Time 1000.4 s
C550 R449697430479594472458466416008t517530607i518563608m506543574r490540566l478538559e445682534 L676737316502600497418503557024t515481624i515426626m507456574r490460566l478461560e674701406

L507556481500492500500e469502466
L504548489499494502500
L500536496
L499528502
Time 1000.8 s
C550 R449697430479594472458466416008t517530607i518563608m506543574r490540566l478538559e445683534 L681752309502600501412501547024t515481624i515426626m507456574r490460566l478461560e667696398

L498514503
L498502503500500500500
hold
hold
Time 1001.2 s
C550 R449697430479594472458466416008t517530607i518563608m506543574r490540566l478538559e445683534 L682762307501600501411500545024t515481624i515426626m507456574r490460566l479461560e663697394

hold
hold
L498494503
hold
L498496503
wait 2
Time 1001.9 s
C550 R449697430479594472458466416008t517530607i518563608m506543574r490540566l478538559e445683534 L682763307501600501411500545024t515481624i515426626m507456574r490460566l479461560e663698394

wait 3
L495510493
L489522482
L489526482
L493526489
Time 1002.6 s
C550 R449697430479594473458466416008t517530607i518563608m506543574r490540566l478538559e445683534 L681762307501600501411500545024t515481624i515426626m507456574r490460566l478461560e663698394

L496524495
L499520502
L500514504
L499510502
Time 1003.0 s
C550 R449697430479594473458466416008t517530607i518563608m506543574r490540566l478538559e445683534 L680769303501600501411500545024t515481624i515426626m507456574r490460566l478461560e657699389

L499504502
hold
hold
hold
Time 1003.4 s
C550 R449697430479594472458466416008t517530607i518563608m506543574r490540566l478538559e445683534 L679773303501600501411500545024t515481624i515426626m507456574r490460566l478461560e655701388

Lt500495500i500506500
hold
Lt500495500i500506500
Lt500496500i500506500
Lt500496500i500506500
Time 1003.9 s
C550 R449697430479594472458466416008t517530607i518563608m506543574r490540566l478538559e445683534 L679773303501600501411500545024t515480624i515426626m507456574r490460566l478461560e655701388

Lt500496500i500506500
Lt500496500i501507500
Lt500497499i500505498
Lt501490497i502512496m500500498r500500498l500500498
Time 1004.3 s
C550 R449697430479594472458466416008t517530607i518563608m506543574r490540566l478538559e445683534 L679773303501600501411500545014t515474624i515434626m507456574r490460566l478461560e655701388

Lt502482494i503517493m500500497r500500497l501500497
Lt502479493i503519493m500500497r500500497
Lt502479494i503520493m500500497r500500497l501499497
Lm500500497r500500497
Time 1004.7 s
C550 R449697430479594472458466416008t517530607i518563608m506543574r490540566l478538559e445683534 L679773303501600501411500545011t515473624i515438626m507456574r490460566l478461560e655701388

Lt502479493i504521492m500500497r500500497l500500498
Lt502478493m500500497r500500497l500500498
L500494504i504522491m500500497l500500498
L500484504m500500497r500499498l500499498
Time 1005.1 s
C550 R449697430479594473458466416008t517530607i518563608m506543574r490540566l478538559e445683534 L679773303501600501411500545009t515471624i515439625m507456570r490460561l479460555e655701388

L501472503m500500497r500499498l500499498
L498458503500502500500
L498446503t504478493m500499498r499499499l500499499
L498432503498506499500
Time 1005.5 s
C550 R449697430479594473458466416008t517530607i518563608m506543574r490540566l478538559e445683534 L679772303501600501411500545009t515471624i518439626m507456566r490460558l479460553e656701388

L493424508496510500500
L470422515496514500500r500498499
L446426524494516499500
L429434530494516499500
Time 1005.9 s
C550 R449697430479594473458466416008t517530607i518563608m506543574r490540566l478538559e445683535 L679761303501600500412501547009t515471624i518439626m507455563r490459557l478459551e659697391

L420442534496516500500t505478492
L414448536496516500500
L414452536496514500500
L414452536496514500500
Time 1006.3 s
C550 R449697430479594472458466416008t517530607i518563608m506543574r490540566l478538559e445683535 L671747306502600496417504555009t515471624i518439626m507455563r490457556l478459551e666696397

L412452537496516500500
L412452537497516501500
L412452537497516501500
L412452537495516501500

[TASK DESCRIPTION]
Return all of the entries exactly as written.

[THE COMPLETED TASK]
Time 1000.4 s
C550 R449697430479594472458466416008t517530607i518563608m506543574r490540566l478538559e445682534 L676737316502600497418503557024t515481624i515426626m507456574r490460566l478461560e674701406

L507556481500492500500e469502466
L504548489499494502500
L500536496
L499528502
Time 1000.8 s
C550 R449697430479594472458466416008t517530607i518563608m506543574r490540566l478538559e445683534 L681752309502600501412501547024t515481624i515426626m507456574r490460566l478461560e667696398

L498514503
L498502503500500500500
hold
hold
Time 1001.2 s
C550 R449697430479594472458466416008t517530607i518563608m506543574r490540566l478538559e445683534 L682762307501600501411500545024t515481624i515426626m507456574r490460566l479461560e663697394

hold
hold
L498494503
hold
L498496503
wait 2
Time 1001.9 s
C550 R449697430479594472458466416008t517530607i518563608m506543574r490540566l478538559e445683534 L682763307501600501411500545024t515481624i515426626m507456574r490460566l479461560e663698394

wait 3
L495510493
L489522482
L489526482
L493526489
Time 1002.6 s
C550 R449697430479594473458466416008t517530607i518563608m506543574r490540566l478538559e445683534 L681762307501600501411500545024t515481624i515426626m507456574r490460566l478461560e663698394

L496524495
L499520502
L500514504
L499510502
Time 1003.0 s
C550 R449697430479594473458466416008t517530607i518563608m506543574r490540566l478538559e445683534 L680769303501600501411500545024t515481624i515426626m507456574r490460566l478461560e657699389

L499504502
hold
hold
hold
Time 1003.4 s
C550 R449697430479594472458466416008t517530607i518563608m506543574r490540566l478538559e445683534 L679773303501600501411500545024t515481624i515426626m507456574r490460566l478461560e655701388

Lt500495500i500506500
hold
Lt500495500i500506500
Lt500496500i500506500
Lt500496500i500506500
Time 1003.9 s
C550 R449697430479594472458466416008t517530607i518563608m506543574r490540566l478538559e445683534 L679773303501600501411500545024t515480624i515426626m507456574r490460566l478461560e655701388

Lt500496500i500506500
Lt500496500i501507500
Lt500497499i500505498
Lt501490497i502512496m500500498r500500498l500500498
Time 1004.3 s
C550 R449697430479594472458466416008t517530607i518563608m506543574r490540566l478538559e445683534 L679773303501600501411500545014t515474624i515434626m507456574r490460566l478461560e655701388

Lt502482494i503517493m500500497r500500497l501500497
Lt502479493i503519493m500500497r500500497
Lt502479494i503520493m500500497r500500497l501499497
Lm500500497r500500497
Time 1004.7 s
C550 R449697430479594472458466416008t517530607i518563608m506543574r490540566l478538559e445683534 L679773303501600501411500545011t515473624i515438626m507456574r490460566l478461560e655701388

Lt502479493i504521492m500500497r500500497l500500498
Lt502478493m500500497r500500497l500500498
L500494504i504522491m500500497l500500498
L500484504m500500497r500499498l500499498
Time 1005.1 s
C550 R449697430479594473458466416008t517530607i518563608m506543574r490540566l478538559e445683534 L679773303501600501411500545009t515471624i515439625m507456570r490460561l479460555e655701388

L501472503m500500497r500499498l500499498
L498458503500502500500
L498446503t504478493m500499498r499499499l500499499
L498432503498506499500
Time 1005.5 s
C550 R449697430479594473458466416008t517530607i518563608m506543574r490540566l478538559e445683534 L679772303501600501411500545009t515471624i518439626m507456566r490460558l479460553e656701388

L493424508496510500500
L470422515496514500500r500498499
L446426524494516499500
L429434530494516499500
Time 1005.9 s
C550 R449697430479594473458466416008t517530607i518563608m506543574r490540566l478538559e445683535 L679761303501600500412501547009t515471624i518439626m507455563r490459557l478459551e659697391

L420442534496516500500t505478492
L414448536496516500500
L414452536496514500500
L414452536496514500500
Time 1006.3 s
C550 R449697430479594472458466416008t517530607i518563608m506543574r490540566l478538559e445683535 L671747306502600496417504555009t515471624i518439626m507455563r490457556l478459551e666696397

L412452537496516500500
L412452537497516501500
L412452537497516501500
L412452537495516501500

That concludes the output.